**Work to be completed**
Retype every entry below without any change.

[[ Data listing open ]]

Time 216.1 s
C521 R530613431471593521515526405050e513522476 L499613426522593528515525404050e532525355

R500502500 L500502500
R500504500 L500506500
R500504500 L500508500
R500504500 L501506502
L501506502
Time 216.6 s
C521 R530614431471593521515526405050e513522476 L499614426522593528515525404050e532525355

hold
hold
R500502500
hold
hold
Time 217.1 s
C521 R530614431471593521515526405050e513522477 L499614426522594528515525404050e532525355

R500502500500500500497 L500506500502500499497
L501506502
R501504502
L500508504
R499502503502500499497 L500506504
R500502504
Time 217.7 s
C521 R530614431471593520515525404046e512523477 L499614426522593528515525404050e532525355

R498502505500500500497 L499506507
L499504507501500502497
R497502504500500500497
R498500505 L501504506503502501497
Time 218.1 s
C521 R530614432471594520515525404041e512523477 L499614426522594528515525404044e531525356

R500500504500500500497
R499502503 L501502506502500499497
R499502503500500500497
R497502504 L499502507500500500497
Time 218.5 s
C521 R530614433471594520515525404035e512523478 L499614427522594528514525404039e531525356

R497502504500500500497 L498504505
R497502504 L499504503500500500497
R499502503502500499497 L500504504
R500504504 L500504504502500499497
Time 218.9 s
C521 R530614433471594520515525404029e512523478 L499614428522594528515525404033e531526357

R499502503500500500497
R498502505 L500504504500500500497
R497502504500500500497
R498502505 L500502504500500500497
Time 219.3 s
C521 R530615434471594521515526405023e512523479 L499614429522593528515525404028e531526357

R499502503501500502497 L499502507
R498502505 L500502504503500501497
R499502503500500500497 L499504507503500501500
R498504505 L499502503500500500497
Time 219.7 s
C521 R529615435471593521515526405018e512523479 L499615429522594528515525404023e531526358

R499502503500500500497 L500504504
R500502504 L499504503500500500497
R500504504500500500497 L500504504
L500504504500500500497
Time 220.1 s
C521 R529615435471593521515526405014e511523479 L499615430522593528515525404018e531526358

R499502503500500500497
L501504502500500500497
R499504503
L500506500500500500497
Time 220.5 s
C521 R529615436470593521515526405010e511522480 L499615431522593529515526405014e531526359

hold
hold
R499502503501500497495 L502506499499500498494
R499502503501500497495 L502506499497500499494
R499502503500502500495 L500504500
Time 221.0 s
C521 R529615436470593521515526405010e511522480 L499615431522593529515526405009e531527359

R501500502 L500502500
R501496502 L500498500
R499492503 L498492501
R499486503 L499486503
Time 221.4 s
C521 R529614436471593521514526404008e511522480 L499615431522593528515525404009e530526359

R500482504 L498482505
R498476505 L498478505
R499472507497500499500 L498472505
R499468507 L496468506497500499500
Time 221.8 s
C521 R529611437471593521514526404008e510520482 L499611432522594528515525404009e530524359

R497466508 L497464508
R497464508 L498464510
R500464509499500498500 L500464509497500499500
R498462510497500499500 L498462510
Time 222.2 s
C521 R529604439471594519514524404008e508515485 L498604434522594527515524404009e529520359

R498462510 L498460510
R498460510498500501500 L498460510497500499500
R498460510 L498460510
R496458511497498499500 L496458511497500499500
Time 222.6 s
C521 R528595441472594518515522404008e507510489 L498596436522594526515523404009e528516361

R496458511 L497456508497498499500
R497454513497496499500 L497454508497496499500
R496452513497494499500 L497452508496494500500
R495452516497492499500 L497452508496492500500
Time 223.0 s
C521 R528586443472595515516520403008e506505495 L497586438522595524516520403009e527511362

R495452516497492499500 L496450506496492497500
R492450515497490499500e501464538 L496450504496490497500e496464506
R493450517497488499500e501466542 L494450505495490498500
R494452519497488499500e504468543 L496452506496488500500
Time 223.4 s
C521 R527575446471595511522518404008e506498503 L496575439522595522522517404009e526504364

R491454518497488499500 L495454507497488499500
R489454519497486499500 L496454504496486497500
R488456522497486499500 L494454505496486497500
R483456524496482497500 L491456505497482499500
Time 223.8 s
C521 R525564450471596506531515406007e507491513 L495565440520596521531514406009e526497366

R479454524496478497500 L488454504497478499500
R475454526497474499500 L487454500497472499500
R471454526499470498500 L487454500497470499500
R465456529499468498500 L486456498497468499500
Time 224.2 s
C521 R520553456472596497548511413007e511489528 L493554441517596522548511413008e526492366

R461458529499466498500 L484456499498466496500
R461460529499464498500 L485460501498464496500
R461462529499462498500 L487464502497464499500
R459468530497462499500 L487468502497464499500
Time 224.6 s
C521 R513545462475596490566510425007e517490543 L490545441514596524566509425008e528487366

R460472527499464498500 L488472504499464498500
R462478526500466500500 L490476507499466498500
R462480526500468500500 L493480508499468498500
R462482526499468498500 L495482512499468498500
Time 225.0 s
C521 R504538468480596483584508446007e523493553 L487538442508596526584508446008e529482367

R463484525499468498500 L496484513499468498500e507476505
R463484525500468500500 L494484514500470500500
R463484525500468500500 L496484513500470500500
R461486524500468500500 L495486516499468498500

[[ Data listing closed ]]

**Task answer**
Time 216.1 s
C521 R530613431471593521515526405050e513522476 L499613426522593528515525404050e532525355

R500502500 L500502500
R500504500 L500506500
R500504500 L500508500
R500504500 L501506502
L501506502
Time 216.6 s
C521 R530614431471593521515526405050e513522476 L499614426522593528515525404050e532525355

hold
hold
R500502500
hold
hold
Time 217.1 s
C521 R530614431471593521515526405050e513522477 L499614426522594528515525404050e532525355

R500502500500500500497 L500506500502500499497
L501506502
R501504502
L500508504
R499502503502500499497 L500506504
R500502504
Time 217.7 s
C521 R530614431471593520515525404046e512523477 L499614426522593528515525404050e532525355

R498502505500500500497 L499506507
L499504507501500502497
R497502504500500500497
R498500505 L501504506503502501497
Time 218.1 s
C521 R530614432471594520515525404041e512523477 L499614426522594528515525404044e531525356

R500500504500500500497
R499502503 L501502506502500499497
R499502503500500500497
R497502504 L499502507500500500497
Time 218.5 s
C521 R530614433471594520515525404035e512523478 L499614427522594528514525404039e531525356

R497502504500500500497 L498504505
R497502504 L499504503500500500497
R499502503502500499497 L500504504
R500504504 L500504504502500499497
Time 218.9 s
C521 R530614433471594520515525404029e512523478 L499614428522594528515525404033e531526357

R499502503500500500497
R498502505 L500504504500500500497
R497502504500500500497
R498502505 L500502504500500500497
Time 219.3 s
C521 R530615434471594521515526405023e512523479 L499614429522593528515525404028e531526357

R499502503501500502497 L499502507
R498502505 L500502504503500501497
R499502503500500500497 L499504507503500501500
R498504505 L499502503500500500497
Time 219.7 s
C521 R529615435471593521515526405018e512523479 L499615429522594528515525404023e531526358

R499502503500500500497 L500504504
R500502504 L499504503500500500497
R500504504500500500497 L500504504
L500504504500500500497
Time 220.1 s
C521 R529615435471593521515526405014e511523479 L499615430522593528515525404018e531526358

R499502503500500500497
L501504502500500500497
R499504503
L500506500500500500497
Time 220.5 s
C521 R529615436470593521515526405010e511522480 L499615431522593529515526405014e531526359

hold
hold
R499502503501500497495 L502506499499500498494
R499502503501500497495 L502506499497500499494
R499502503500502500495 L500504500
Time 221.0 s
C521 R529615436470593521515526405010e511522480 L499615431522593529515526405009e531527359

R501500502 L500502500
R501496502 L500498500
R499492503 L498492501
R499486503 L499486503
Time 221.4 s
C521 R529614436471593521514526404008e511522480 L499615431522593528515525404009e530526359

R500482504 L498482505
R498476505 L498478505
R499472507497500499500 L498472505
R499468507 L496468506497500499500
Time 221.8 s
C521 R529611437471593521514526404008e510520482 L499611432522594528515525404009e530524359

R497466508 L497464508
R497464508 L498464510
R500464509499500498500 L500464509497500499500
R498462510497500499500 L498462510
Time 222.2 s
C521 R529604439471594519514524404008e508515485 L498604434522594527515524404009e529520359

R498462510 L498460510
R498460510498500501500 L498460510497500499500
R498460510 L498460510
R496458511497498499500 L496458511497500499500
Time 222.6 s
C521 R528595441472594518515522404008e507510489 L498596436522594526515523404009e528516361

R496458511 L497456508497498499500
R497454513497496499500 L497454508497496499500
R496452513497494499500 L497452508496494500500
R495452516497492499500 L497452508496492500500
Time 223.0 s
C521 R528586443472595515516520403008e506505495 L497586438522595524516520403009e527511362

R495452516497492499500 L496450506496492497500
R492450515497490499500e501464538 L496450504496490497500e496464506
R493450517497488499500e501466542 L494450505495490498500
R494452519497488499500e504468543 L496452506496488500500
Time 223.4 s
C521 R527575446471595511522518404008e506498503 L496575439522595522522517404009e526504364

R491454518497488499500 L495454507497488499500
R489454519497486499500 L496454504496486497500
R488456522497486499500 L494454505496486497500
R483456524496482497500 L491456505497482499500
Time 223.8 s
C521 R525564450471596506531515406007e507491513 L495565440520596521531514406009e526497366

R479454524496478497500 L488454504497478499500
R475454526497474499500 L487454500497472499500
R471454526499470498500 L487454500497470499500
R465456529499468498500 L486456498497468499500
Time 224.2 s
C521 R520553456472596497548511413007e511489528 L493554441517596522548511413008e526492366

R461458529499466498500 L484456499498466496500
R461460529499464498500 L485460501498464496500
R461462529499462498500 L487464502497464499500
R459468530497462499500 L487468502497464499500
Time 224.6 s
C521 R513545462475596490566510425007e517490543 L490545441514596524566509425008e528487366

R460472527499464498500 L488472504499464498500
R462478526500466500500 L490476507499466498500
R462480526500468500500 L493480508499468498500
R462482526499468498500 L495482512499468498500
Time 225.0 s
C521 R504538468480596483584508446007e523493553 L487538442508596526584508446008e529482367

R463484525499468498500 L496484513499468498500e507476505
R463484525500468500500 L494484514500470500500
R463484525500468500500 L496484513500470500500
R461486524500468500500 L495486516499468498500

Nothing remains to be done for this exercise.